Дело другого рода — вопрос о влиянии Гоголя на меня и на моих сверстников. Влияния не было никакого. Да и вообще Гоголь одинок, без продолжателей и преемников. Сатира его, правда, отразилась в обличительной литературе шестидесятых — семидесятых годов, да и до сих пор отражается в современной публицистике в виде вечной цитаты об унтер-офицерской вдове, которая и т. д…Но художественная красота его творчества совершенно оторвана от современной литературы.

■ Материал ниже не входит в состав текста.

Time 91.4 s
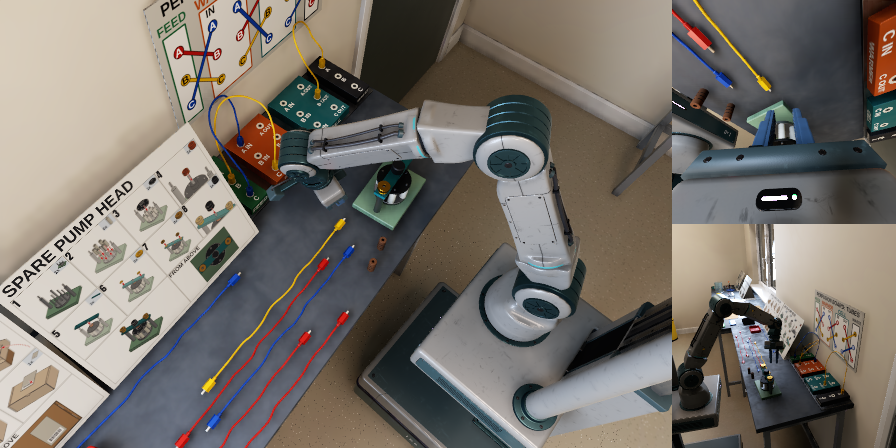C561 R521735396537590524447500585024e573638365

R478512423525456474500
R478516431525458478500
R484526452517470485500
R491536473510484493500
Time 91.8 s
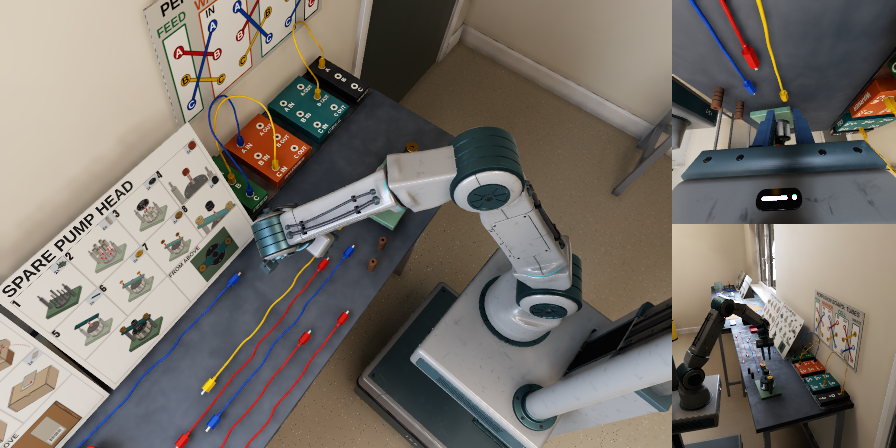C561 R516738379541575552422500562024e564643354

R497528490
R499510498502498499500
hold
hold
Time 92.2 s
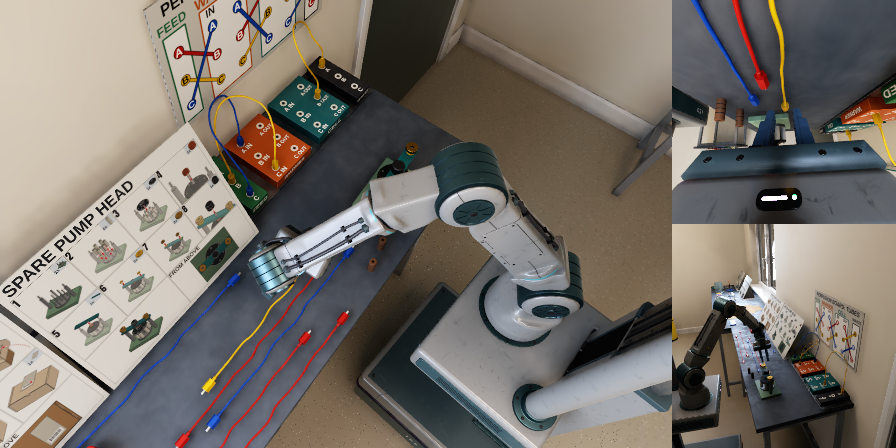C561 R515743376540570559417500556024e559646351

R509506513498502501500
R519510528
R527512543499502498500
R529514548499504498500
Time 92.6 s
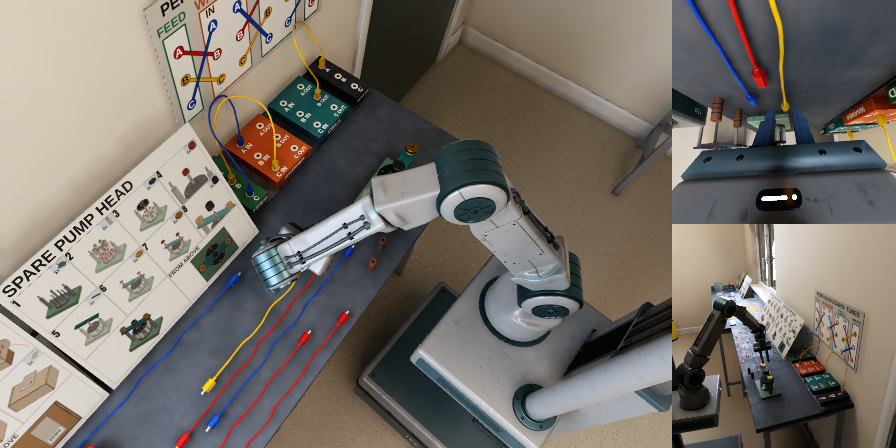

Такова же судьба и Пушкина — у него не было ни одного яркого последователя. Он прошел по земле, как бог, не оставив за собою тени. Зато поглядите, какая пропасть учеников и подражателей у Толстого, Достоевского и Чехова, даже у Андреева и Горького, даже, наконец, у Бальмонта и Блока!

Причина, по-моему, проста: Пушкин и Гоголь введены в курс преподавания в средне-учебных заведениях, а Толстой и Достоевский — эти два гиганта мировой литературы — находятся у начальства под сомнением и еще представляют всю прелесть запретного плода. Да! Только благодаря бездарности и невежеству русских педагогов, их робкому трепету, их чиновничьей трусости, их уважению не к душе русской литературы, а к циркулярам МНП, их неуменью читать вслух, их принудительной и карательной системе обучения, их безвкусию — мы не изучаем, не знаем, почти не читаем творений этих двух отцов и подвижников русской изящной словесности. Мы вышли из школы, а в памяти у нас механически застряла «Птичка божия», «Чуден Днепр» и что-то еще о Петрушкином запахе. А перечитывать уже трудно! И не потому ли умный и честный Писарев замахнулся с такой буйной дерзостью на Пушкина, что его отравил в детстве какой-нибудь тупоумный педагог?